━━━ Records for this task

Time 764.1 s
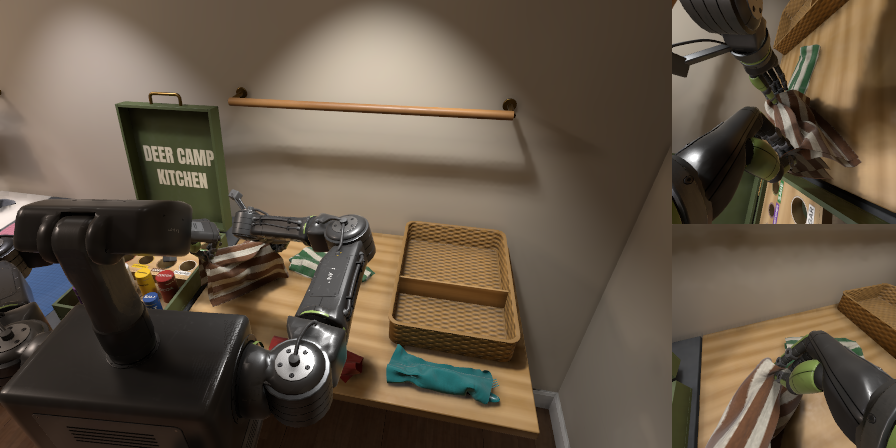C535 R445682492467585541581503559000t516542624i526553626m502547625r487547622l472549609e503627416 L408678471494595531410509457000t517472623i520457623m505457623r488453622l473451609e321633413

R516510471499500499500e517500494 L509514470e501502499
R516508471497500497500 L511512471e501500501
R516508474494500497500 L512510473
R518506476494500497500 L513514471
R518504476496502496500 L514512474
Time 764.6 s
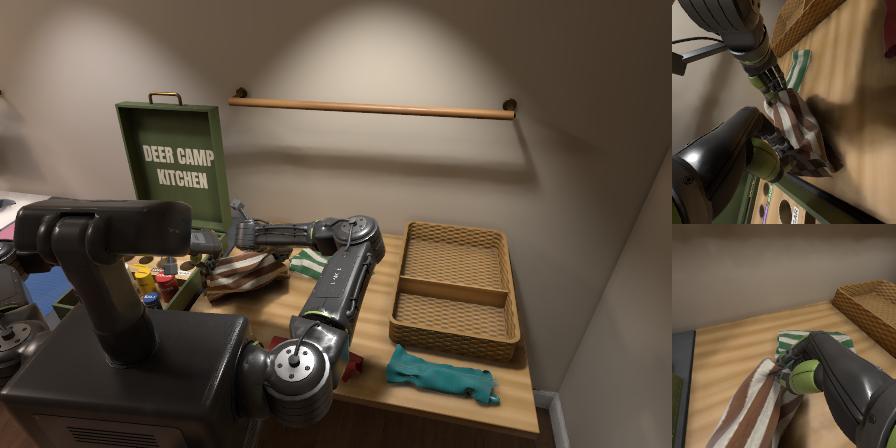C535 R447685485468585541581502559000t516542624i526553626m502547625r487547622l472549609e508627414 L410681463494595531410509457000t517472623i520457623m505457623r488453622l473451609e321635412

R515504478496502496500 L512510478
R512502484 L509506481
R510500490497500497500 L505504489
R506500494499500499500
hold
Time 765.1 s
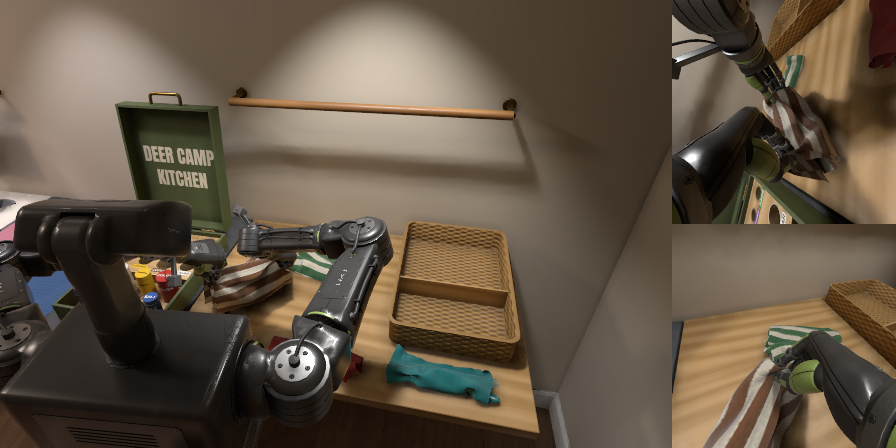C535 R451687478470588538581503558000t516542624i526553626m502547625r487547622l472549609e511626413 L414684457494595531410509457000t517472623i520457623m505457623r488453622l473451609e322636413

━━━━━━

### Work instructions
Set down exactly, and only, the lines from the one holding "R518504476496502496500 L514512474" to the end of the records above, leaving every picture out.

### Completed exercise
R518504476496502496500 L514512474
Time 764.6 s
C535 R447685485468585541581502559000t516542624i526553626m502547625r487547622l472549609e508627414 L410681463494595531410509457000t517472623i520457623m505457623r488453622l473451609e321635412

R515504478496502496500 L512510478
R512502484 L509506481
R510500490497500497500 L505504489
R506500494499500499500
hold
Time 765.1 s
C535 R451687478470588538581503558000t516542624i526553626m502547625r487547622l472549609e511626413 L414684457494595531410509457000t517472623i520457623m505457623r488453622l473451609e322636413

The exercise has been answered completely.